Wait until we start having legacy code in all those languages.

>we use 30 different compile-to-js languages used in our projects(that are no longer being developed) and you have to maintain it.


Shouldn't the tech leads in that case be picking one well maintained variant, then?


With what crystal ball? If you pick based on history, since you kinda have to, then you pick a more mature (older) language. If you're not careful with that you pick languages just before they go obsolete.

(Like a company I know which picked VB 6 and still hasn't fully migrated away from it. The same company picked Microsoft's AJAX demo as a basis for a JS framework and is still developing that even though MS long since abandoned it. Would it be better to use jQuery, Angular, Ember, React, Riot, etc? Well, those are too new and untested. Very conservative leadership.)

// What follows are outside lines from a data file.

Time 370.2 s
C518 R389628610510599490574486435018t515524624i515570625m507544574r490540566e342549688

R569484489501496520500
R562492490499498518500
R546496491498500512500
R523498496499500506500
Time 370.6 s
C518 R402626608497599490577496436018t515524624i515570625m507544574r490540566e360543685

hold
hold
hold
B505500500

Anyway CoffeeScript and JavaScript work well together and you might want your code to be in CoffeeScript but you have to use a library, say Ember (also a real project at a different company) which means certain improvements, bug fixes, etc. to Ember are done in JS. There's two. I'm sure you could easily end up with multiple libraries written in multiple compile-to-JS languages.

Long-term code maintainability is a bit of a hard problem. You probably need to be constantly refactoring, rewriting, and re-inventing so you don't have too much old code in play anyway. Maybe. What do I know?